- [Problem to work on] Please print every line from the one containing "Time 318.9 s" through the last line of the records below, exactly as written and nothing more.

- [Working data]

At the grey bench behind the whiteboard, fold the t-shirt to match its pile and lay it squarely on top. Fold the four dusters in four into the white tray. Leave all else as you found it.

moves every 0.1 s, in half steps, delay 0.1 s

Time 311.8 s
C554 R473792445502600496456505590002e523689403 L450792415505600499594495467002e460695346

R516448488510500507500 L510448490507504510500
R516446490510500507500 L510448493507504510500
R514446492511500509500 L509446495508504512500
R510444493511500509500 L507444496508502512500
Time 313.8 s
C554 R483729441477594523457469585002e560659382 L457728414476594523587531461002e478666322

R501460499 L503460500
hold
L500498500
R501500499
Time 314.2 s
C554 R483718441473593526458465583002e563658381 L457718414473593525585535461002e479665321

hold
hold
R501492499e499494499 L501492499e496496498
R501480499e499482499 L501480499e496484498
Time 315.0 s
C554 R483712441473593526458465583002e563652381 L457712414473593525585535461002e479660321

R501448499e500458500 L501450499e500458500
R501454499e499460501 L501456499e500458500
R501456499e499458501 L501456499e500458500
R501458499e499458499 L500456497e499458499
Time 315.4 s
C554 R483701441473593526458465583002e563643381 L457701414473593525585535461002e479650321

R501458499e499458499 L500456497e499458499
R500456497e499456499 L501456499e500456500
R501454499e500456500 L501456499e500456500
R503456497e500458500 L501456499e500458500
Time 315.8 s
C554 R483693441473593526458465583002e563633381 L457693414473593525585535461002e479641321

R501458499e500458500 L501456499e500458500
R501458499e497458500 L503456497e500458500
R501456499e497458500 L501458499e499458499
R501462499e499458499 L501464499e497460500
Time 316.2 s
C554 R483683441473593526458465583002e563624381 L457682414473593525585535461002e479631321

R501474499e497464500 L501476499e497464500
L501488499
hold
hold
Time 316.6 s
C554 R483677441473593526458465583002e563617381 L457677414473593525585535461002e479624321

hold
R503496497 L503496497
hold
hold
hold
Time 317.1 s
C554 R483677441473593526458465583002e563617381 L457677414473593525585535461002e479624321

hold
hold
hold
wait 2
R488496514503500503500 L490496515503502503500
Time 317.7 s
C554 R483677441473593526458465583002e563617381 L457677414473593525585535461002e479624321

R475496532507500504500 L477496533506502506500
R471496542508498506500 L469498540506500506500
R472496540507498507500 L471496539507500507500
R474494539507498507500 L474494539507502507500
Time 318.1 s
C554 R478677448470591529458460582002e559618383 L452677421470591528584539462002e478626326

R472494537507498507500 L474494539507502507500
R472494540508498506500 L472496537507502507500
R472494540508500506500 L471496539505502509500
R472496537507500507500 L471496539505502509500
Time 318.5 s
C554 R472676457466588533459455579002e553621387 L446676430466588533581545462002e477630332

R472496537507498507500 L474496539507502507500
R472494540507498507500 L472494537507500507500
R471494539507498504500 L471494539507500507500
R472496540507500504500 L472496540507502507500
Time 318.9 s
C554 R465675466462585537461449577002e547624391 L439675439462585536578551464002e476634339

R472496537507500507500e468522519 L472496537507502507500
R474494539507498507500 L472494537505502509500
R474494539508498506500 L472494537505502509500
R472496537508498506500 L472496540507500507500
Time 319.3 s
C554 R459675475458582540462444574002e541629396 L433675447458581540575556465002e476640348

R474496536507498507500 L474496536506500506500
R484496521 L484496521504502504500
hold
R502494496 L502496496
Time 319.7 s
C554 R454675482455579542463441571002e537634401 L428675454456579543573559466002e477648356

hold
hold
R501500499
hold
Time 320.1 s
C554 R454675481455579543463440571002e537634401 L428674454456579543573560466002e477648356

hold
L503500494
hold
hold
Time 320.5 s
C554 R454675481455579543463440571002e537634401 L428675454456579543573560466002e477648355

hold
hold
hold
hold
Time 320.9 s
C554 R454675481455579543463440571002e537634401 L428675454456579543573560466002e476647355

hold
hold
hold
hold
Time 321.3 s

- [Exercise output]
Time 318.9 s
C554 R465675466462585537461449577002e547624391 L439675439462585536578551464002e476634339

R472496537507500507500e468522519 L472496537507502507500
R474494539507498507500 L472494537505502509500
R474494539508498506500 L472494537505502509500
R472496537508498506500 L472496540507500507500
Time 319.3 s
C554 R459675475458582540462444574002e541629396 L433675447458581540575556465002e476640348

R474496536507498507500 L474496536506500506500
R484496521 L484496521504502504500
hold
R502494496 L502496496
Time 319.7 s
C554 R454675482455579542463441571002e537634401 L428675454456579543573559466002e477648356

hold
hold
R501500499
hold
Time 320.1 s
C554 R454675481455579543463440571002e537634401 L428674454456579543573560466002e477648356

hold
L503500494
hold
hold
Time 320.5 s
C554 R454675481455579543463440571002e537634401 L428675454456579543573560466002e477648355

hold
hold
hold
hold
Time 320.9 s
C554 R454675481455579543463440571002e537634401 L428675454456579543573560466002e476647355

hold
hold
hold
hold
Time 321.3 s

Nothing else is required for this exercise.